Секретарь поднял брови, но ничего не сказал. На миг сэр Гренвилл затих.
— Ее нужно найти, Джон. Нужно. Кто у нас в Уэрлаттоне?
— Дэвис, сэр.
Сэр Гренвилл отослал одного из стражников в Уэрлаттон, чтобы проследить, достаточно ли усердно Скэммелл перерывает дом в поисках печати.
— Пошли записку Дэвису. Или он не умеет читать?
— Не умеет, сэр Гренвилл.
— Черт. Пошли посыльного. Двадцать фунтов тому, кто обнаружит девчонку.

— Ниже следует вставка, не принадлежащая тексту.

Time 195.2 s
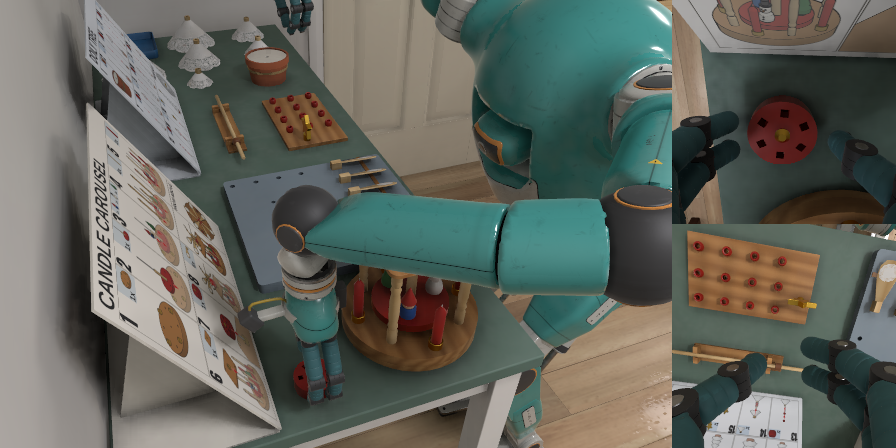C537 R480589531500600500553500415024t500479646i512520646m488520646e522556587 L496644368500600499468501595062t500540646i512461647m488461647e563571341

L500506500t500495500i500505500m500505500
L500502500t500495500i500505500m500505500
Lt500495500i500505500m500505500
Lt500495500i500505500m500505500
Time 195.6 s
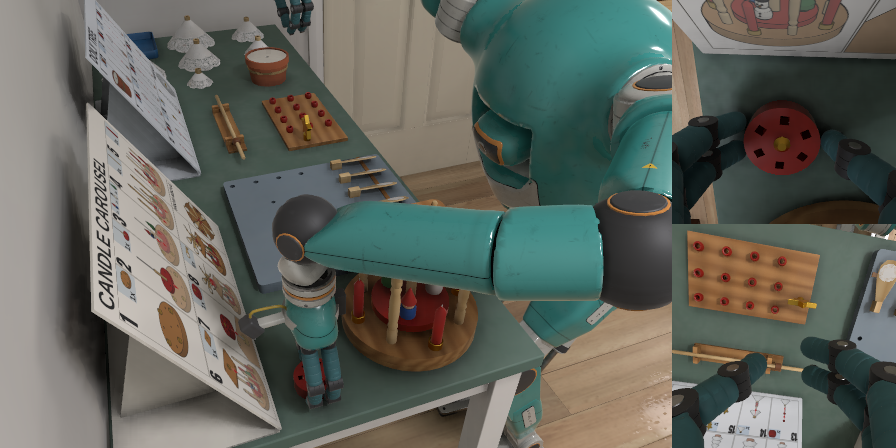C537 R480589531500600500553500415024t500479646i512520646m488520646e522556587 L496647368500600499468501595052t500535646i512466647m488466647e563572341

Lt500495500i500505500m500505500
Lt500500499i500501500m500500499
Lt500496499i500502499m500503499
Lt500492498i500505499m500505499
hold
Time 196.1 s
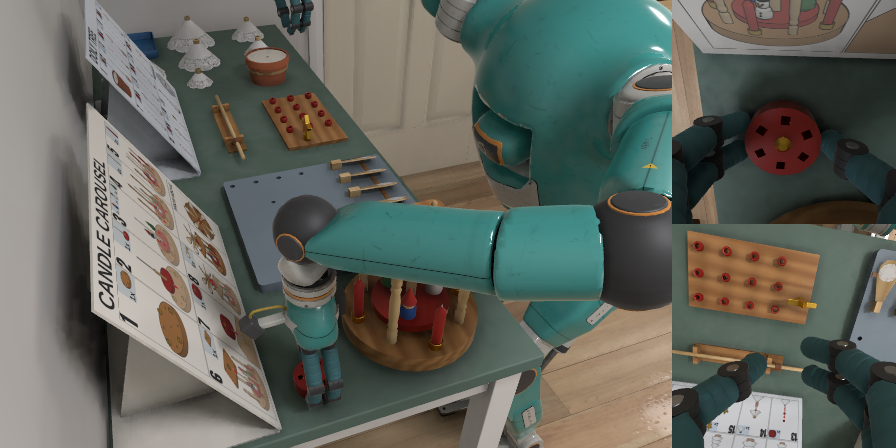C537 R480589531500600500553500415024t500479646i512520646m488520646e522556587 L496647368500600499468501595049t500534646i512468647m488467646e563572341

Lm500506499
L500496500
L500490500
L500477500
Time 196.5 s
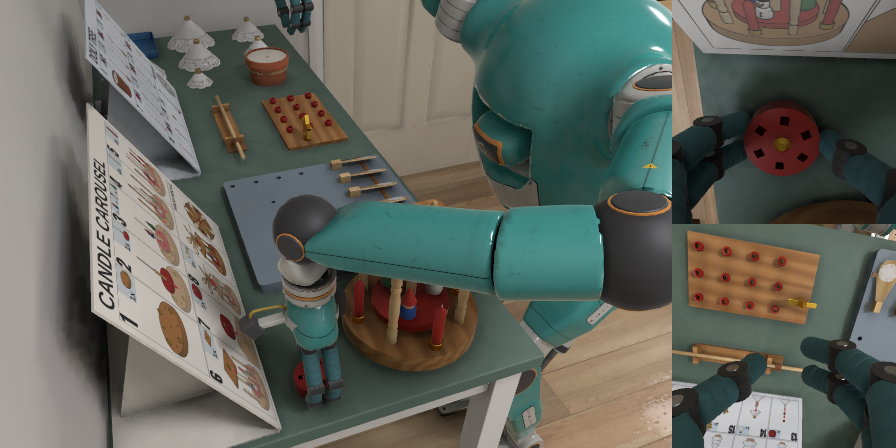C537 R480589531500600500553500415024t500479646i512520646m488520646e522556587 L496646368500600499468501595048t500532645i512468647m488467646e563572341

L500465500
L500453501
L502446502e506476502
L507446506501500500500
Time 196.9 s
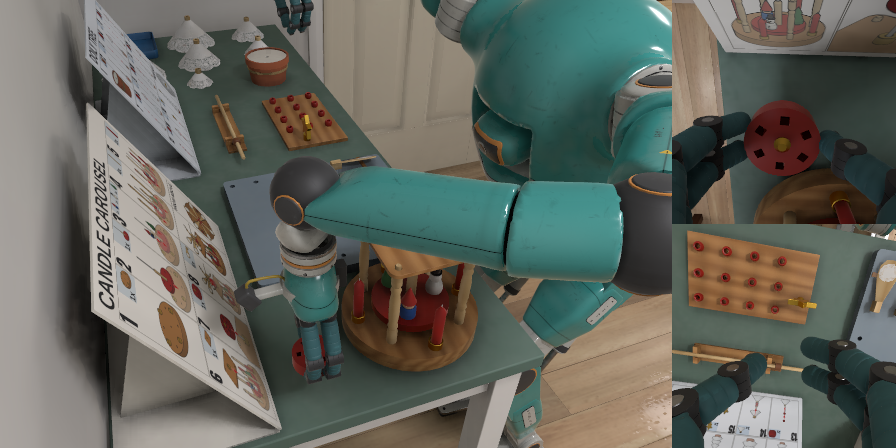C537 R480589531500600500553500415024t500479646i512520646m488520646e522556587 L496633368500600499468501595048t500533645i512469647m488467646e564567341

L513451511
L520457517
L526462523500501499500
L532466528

— В Уэрлаттоне, сэр? Морз был удивлен.
— Не строй из себя большего дурака, чем на самом деле. Кроме Уэрлаттона, она ничего не знает. Где ей еще обзавестись друзьями, которые могут спасти ее? — Сэр Гренвилл думал стремительно. — Лопес может послать к ней своих людей, а не ждать, пока она сама проделает весь путь. Я хочу, чтобы ее нашли. Я заплачу двадцать фунтов тому, кто ее увидит, понятно? Пусть слуги Скэммелла тоже ищут, только найди ее! Найди!
Сэр Гренвилл понимал, что это нелепо, но ничего другого не приходило в голову. Он всегда знал, что этот час настанет, час сбора печатей, и не собирался проигрывать неизбежное сражение.
Печатей было четыре: Матфея, Марка, Луки и Иоанна. Важно было собрать вместе любые три из них. Какие именно не имело — значения. Три печати давали право контроля над Договором, и победа доставалась тому, кто первым предъявит их.
Обо всем этом он думал, возвращаясь в палату общин. Впрочем, он думал об этом все годы с тех пор, как был заключен Договор, и старался, чтобы никакие пертурбации, связанные с печатями, не застали его врасплох.
Ясно было, по крайней мере, одно: Лопесу никогда не наложить лапу на печать святого Марка. Она была у Кони, и он бдительно стерег ее. Святой Марк был в безопасности.
С другой стороны, сэр Гренвилл знал, что ему никогда не завладеть печатью святого Луки. Она была у Лопеса, и еврей охранял ее как зеницу ока.
Таким образом, оставались две печати. Печать святого Матфея — в этом он уже не сомневался — была в руках Доркас Слайз. Если она попадет к Лопесу, тот может почти наверняка торжествовать победу. От этой мысли становилось больно.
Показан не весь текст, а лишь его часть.